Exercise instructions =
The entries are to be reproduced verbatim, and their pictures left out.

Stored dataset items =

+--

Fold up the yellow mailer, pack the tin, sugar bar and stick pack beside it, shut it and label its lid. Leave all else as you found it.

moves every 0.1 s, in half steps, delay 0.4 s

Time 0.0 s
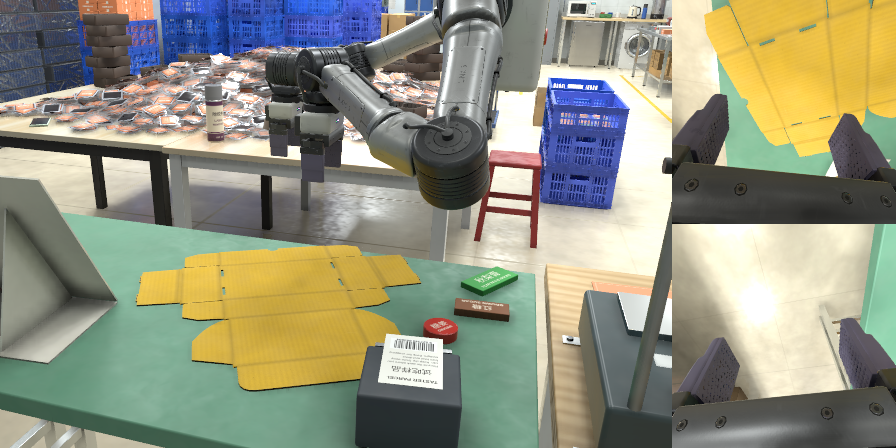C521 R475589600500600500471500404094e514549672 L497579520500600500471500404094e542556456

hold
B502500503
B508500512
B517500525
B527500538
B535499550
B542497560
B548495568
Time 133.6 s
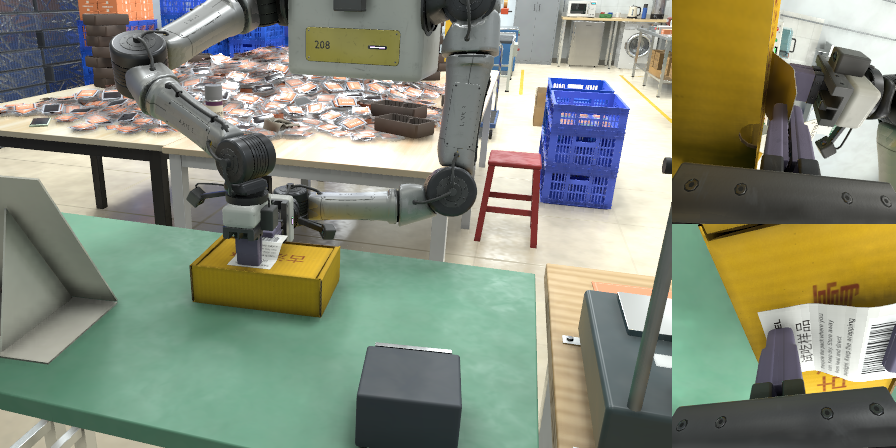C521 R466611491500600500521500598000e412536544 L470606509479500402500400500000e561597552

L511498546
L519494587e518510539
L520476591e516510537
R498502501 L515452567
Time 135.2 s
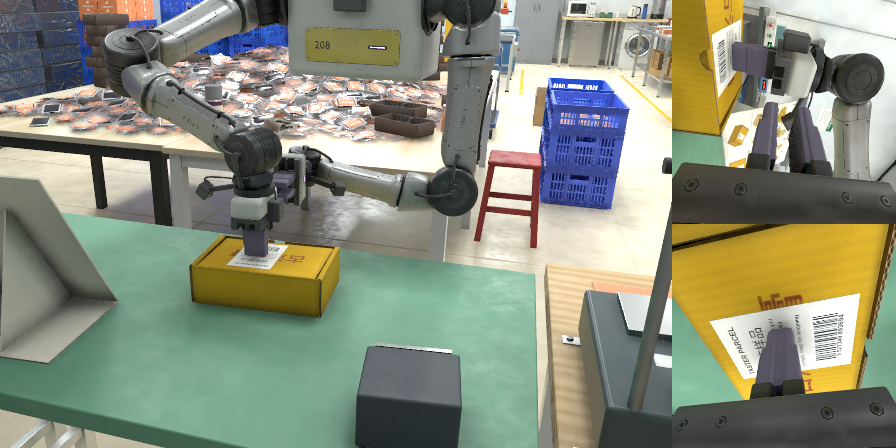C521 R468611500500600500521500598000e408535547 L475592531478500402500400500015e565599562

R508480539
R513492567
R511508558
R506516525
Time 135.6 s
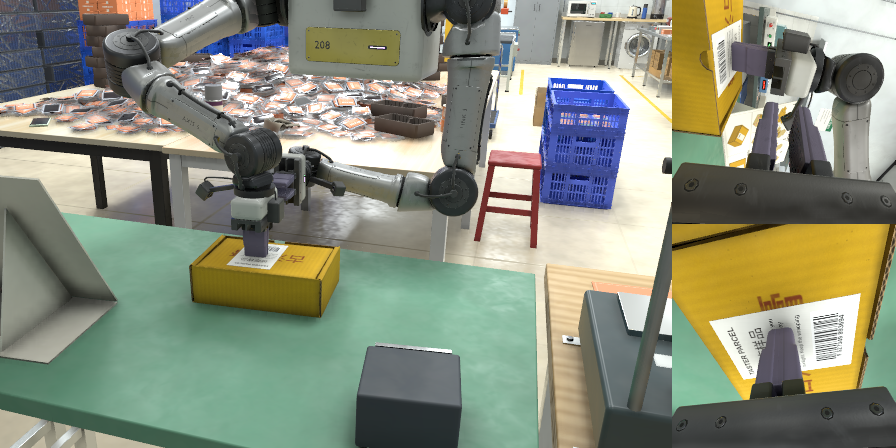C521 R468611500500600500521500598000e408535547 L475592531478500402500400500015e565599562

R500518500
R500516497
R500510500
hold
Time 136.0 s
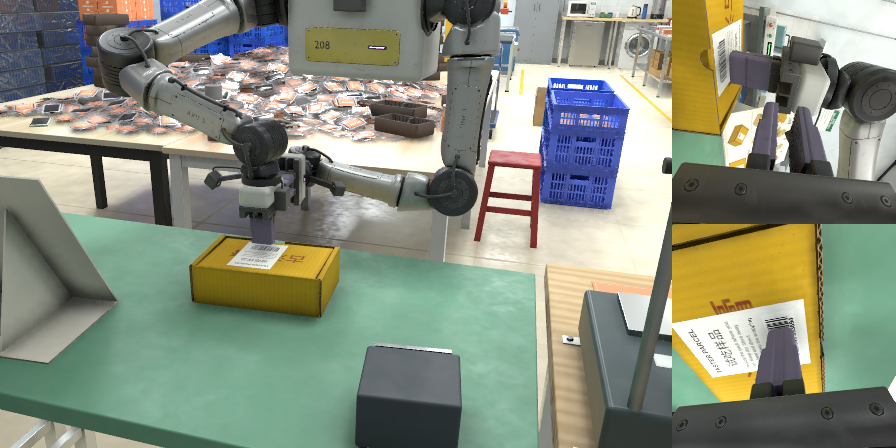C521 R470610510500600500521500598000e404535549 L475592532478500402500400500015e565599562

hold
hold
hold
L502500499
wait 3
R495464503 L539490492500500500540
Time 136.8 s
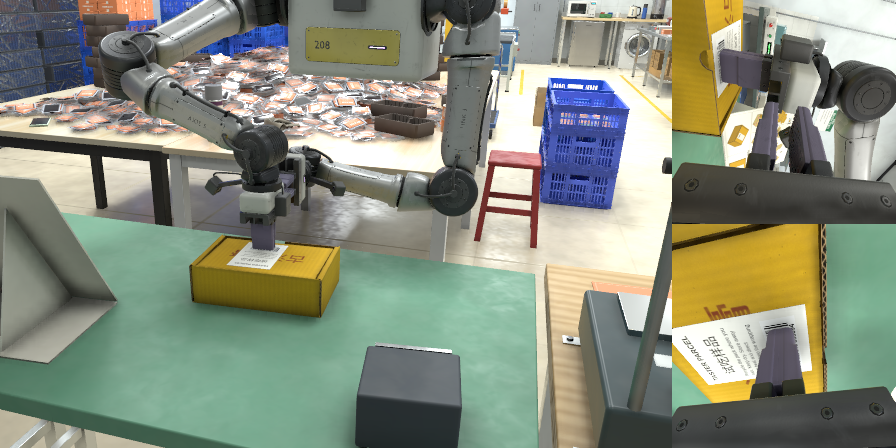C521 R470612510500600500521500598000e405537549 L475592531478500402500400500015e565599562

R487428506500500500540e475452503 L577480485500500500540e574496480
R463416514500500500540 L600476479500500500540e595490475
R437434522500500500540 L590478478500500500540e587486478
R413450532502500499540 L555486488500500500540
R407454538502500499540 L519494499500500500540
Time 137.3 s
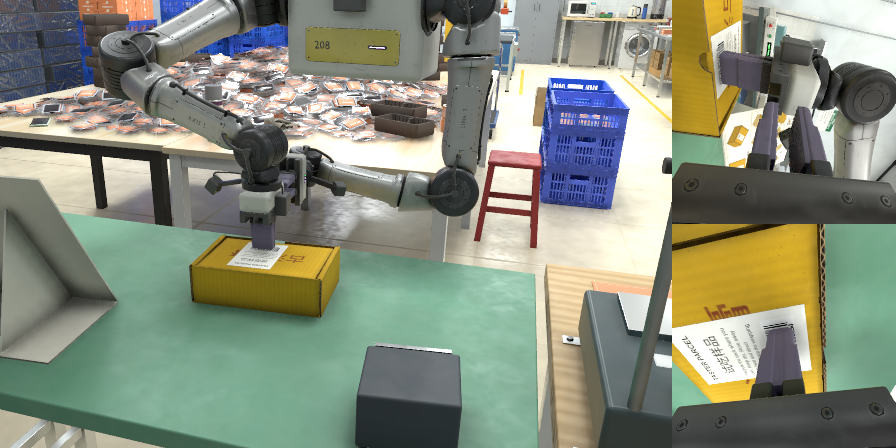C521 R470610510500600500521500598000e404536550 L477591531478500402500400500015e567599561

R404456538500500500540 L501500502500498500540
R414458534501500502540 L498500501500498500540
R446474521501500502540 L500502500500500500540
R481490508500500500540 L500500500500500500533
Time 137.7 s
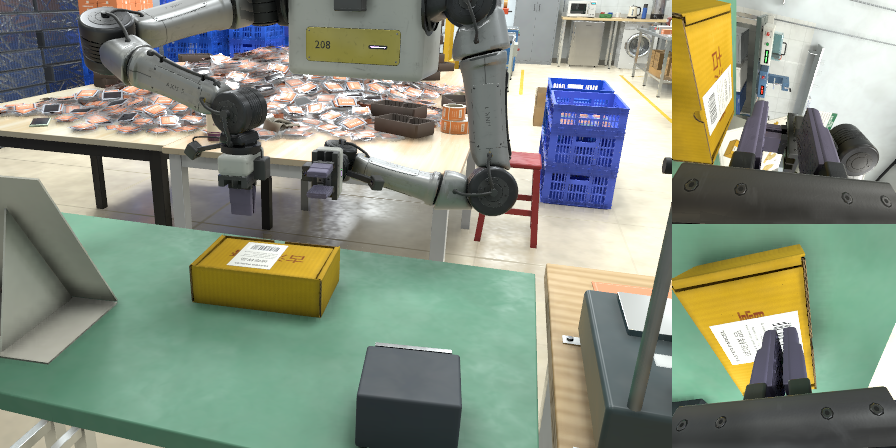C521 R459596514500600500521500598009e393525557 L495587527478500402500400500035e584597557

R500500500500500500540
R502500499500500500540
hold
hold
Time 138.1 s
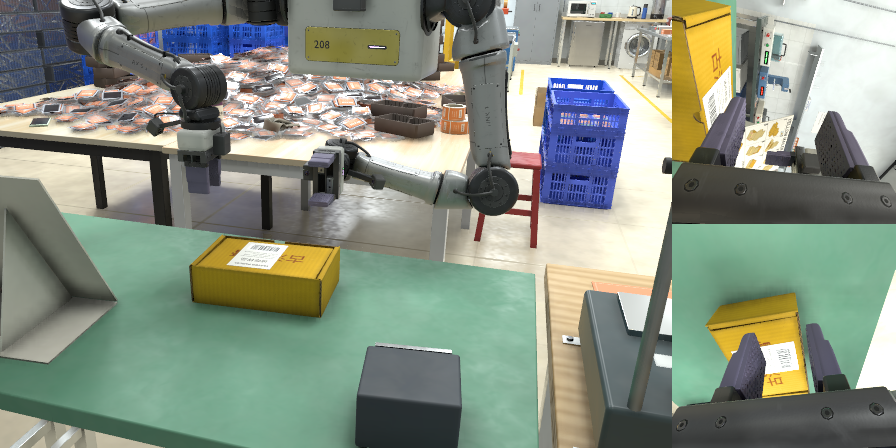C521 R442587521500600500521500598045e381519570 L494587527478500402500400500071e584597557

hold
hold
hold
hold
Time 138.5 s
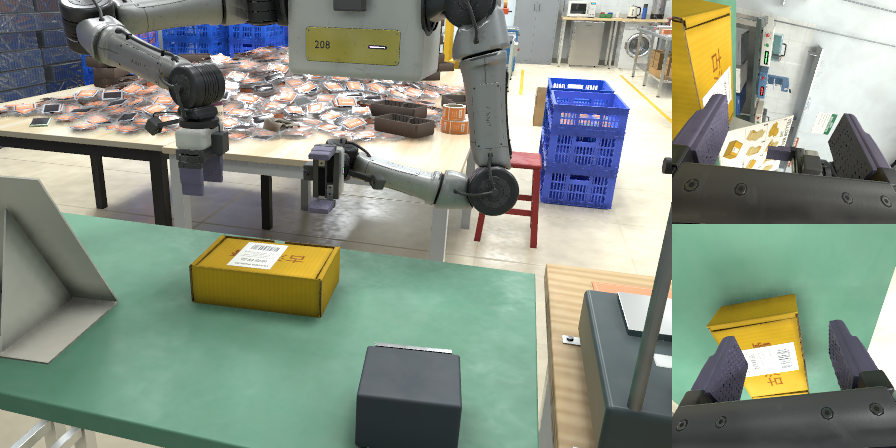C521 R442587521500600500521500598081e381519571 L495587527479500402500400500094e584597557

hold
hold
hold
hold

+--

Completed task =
Fold up the yellow mailer, pack the tin, sugar bar and stick pack beside it, shut it and label its lid. Leave all else as you found it.

moves every 0.1 s, in half steps, delay 0.4 s

Time 0.0 s
C521 R475589600500600500471500404094e514549672 L497579520500600500471500404094e542556456

hold
B502500503
B508500512
B517500525
B527500538
B535499550
B542497560
B548495568
Time 133.6 s
C521 R466611491500600500521500598000e412536544 L470606509479500402500400500000e561597552

L511498546
L519494587e518510539
L520476591e516510537
R498502501 L515452567
Time 135.2 s
C521 R468611500500600500521500598000e408535547 L475592531478500402500400500015e565599562

R508480539
R513492567
R511508558
R506516525
Time 135.6 s
C521 R468611500500600500521500598000e408535547 L475592531478500402500400500015e565599562

R500518500
R500516497
R500510500
hold
Time 136.0 s
C521 R470610510500600500521500598000e404535549 L475592532478500402500400500015e565599562

hold
hold
hold
L502500499
wait 3
R495464503 L539490492500500500540
Time 136.8 s
C521 R470612510500600500521500598000e405537549 L475592531478500402500400500015e565599562

R487428506500500500540e475452503 L577480485500500500540e574496480
R463416514500500500540 L600476479500500500540e595490475
R437434522500500500540 L590478478500500500540e587486478
R413450532502500499540 L555486488500500500540
R407454538502500499540 L519494499500500500540
Time 137.3 s
C521 R470610510500600500521500598000e404536550 L477591531478500402500400500015e567599561

R404456538500500500540 L501500502500498500540
R414458534501500502540 L498500501500498500540
R446474521501500502540 L500502500500500500540
R481490508500500500540 L500500500500500500533
Time 137.7 s
C521 R459596514500600500521500598009e393525557 L495587527478500402500400500035e584597557

R500500500500500500540
R502500499500500500540
hold
hold
Time 138.1 s
C521 R442587521500600500521500598045e381519570 L494587527478500402500400500071e584597557

hold
hold
hold
hold
Time 138.5 s
C521 R442587521500600500521500598081e381519571 L495587527479500402500400500094e584597557

hold
hold
hold
hold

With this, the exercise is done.